Он посмотрел на Джорджи.

Лизи также посмотрела на Джорджи, и ей было приятно видеть, что Джорджи никогда не выглядела лучше. На ней было классическое небесно-голубое платье, вокруг талии завязан фартук. Ее длинные светлые волосы распустились днем, когда она решила сама принести лестницу, чтобы украсить гостиную. И сейчас они обрамляли ее лицо и падали на плечи. Хотя и растрепанная, Джорджи была красивой женщиной. И она стала еще красивее, подумала Лизи, потому что покраснела.

Элеонор ругала племянника за долгое отсутствие.

— Сколько же времени прошло! Каким ты стал нерадивым родственником! — выговаривала она, но улыбалась.

Он поклонился:

— Тетушка, мои самые искренние извинения, — и, выпрямляясь, кивнул Джорджи, также слегка покраснев. — Мисс Фицджеральд.

Джорджи отвела взгляд, сделав реверанс:

— Мистер Макбейн.

Он быстро отвел взгляд и улыбнулся Лизи с Элеонор:

— Я с радостью останусь на ужин, пока не надоем.

— Ты не надоедаешь, правда, Элеонор? — быстро сказала Лизи.

Элеонор бросила на нее взгляд.

— Ты шельмец! — воскликнула она наконец, целуя его в щеку. — Нам уже давно нужно оживление в этом доме. Тебе потребовалось много времени, чтобы найти нас?

Рори улыбнулся ей:

— Я был занят, тетушка, разными делами.

— И я боюсь спрашивать, что это могут быть за дела. Надеюсь, ты говоришь о бизнесе?
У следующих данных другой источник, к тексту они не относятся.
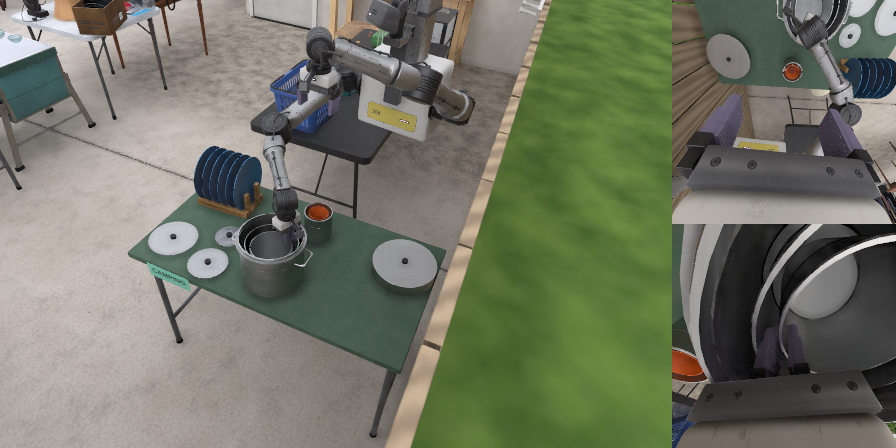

— Конечно, — рассмеялся он.

Он подмигнул Лизи, и она поняла, что он имеет в виду страстную любовную интрижку.

Элеонор обняла его и повела в гостиную.

— Девочки ждут своих родителей, и это будет праздничный ужин. Ты останешься.

Это был не вопрос.

Он тихо рассмеялся, пробормотав:

— Я тоже скучал по вас, тетушка.

За его спиной Джорджи с волнением посмотрела на Лизи. Когда парочка вошла в гостиную, она приблизилась к ней.

— Зачем ты пригласила его остаться на ужин? — приглушенным голосом воскликнула Джорджи. Она казалась в смятении. — Я отвратительно выгляжу!

Лизи улыбнулась ей:

— Ты переоденешься до ужина. Неужели ты не можешь попробовать насладиться его компанией? У нас не было интересных гостей со дня нашего приезда — друзья Элеонор старые и скучные! Он наш кузен и мой друг.
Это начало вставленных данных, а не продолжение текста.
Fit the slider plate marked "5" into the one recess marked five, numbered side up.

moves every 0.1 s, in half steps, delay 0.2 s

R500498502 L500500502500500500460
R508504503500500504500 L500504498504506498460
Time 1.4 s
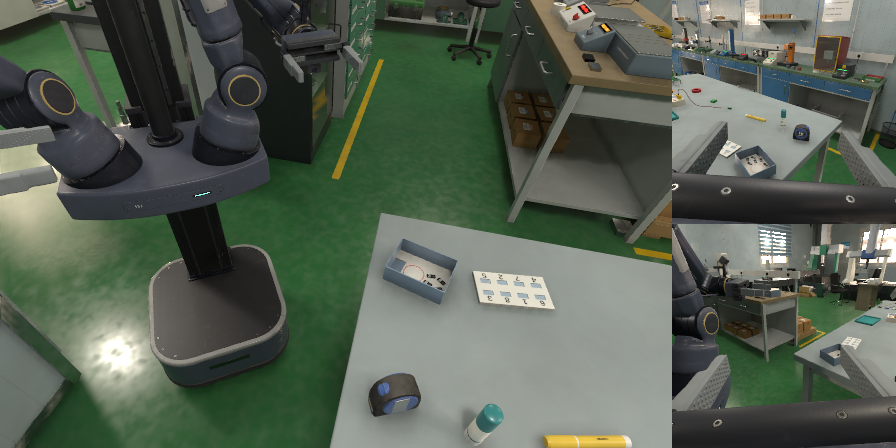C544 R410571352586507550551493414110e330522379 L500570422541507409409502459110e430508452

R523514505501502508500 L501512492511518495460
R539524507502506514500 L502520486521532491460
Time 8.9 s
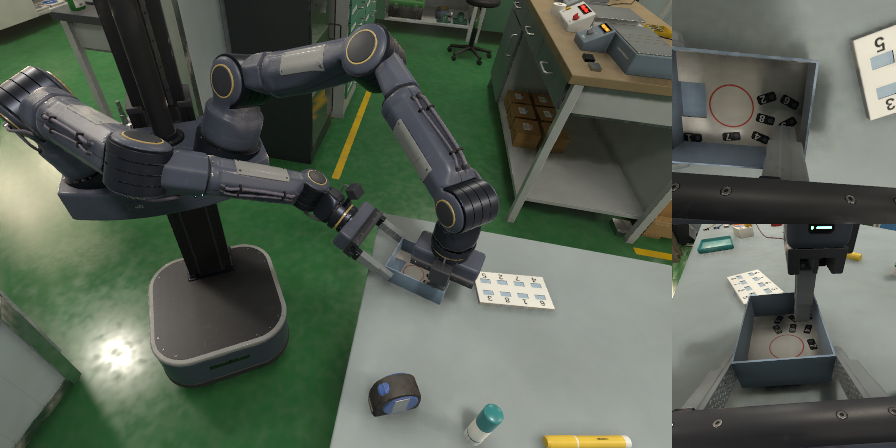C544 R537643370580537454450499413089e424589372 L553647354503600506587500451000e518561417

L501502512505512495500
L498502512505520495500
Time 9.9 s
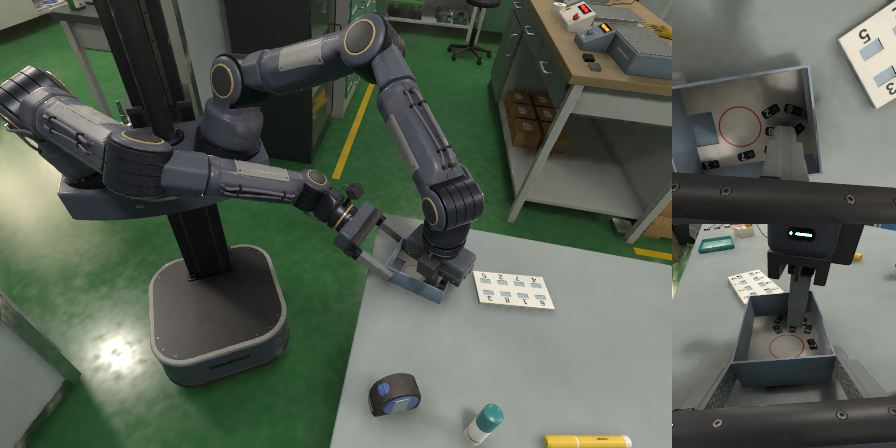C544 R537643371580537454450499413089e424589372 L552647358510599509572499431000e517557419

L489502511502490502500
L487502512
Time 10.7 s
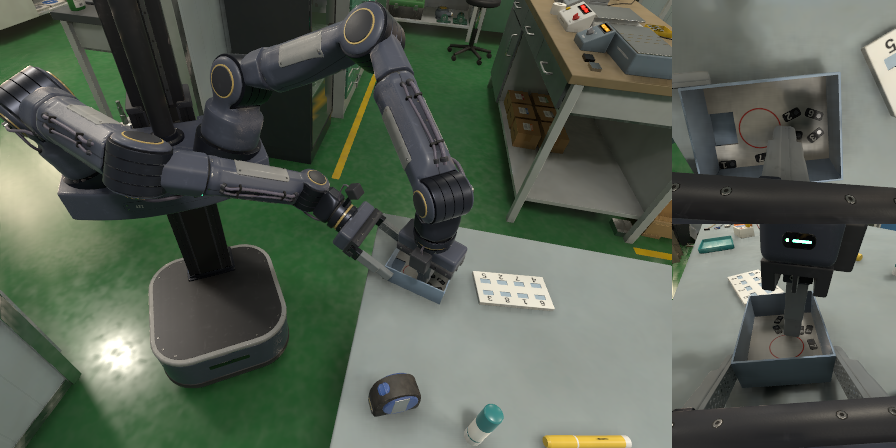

Джорджи схватила ее за руку:

— Ты разве не помнишь последний раз, когда мы его видели? Он был в бешенстве от нас обеих!

— Рори точно не в бешенстве от нас сейчас.

Джорджи обхватила себя руками:

— Он постоянно флиртует! Я не могу наслаждаться его компанией, так как знаю, что он наглец!

Лизи было весело.

— Ты совсем не знаешь его. Он не наглец. Его больше интересует политика, чем женщины. Знаешь, у вас есть что-то общее…
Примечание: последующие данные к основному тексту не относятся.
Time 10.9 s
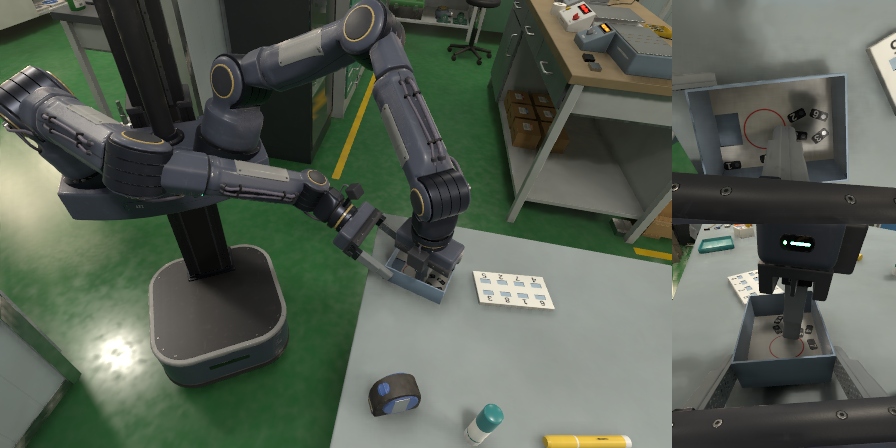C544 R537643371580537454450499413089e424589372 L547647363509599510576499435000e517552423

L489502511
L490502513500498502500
— У нас нет ничего общего! — пылко воскликнула Джорджи, еще сильнее краснея. — Совсем ничего — я в этом уверена!

— Хм-м-м. Джорджи, давай на минуту будем откровенными. Он красивый, очаровательный и к тому же холостяк, — напомнила Лизи на тот случай, если ее сестра не заметила эти качества.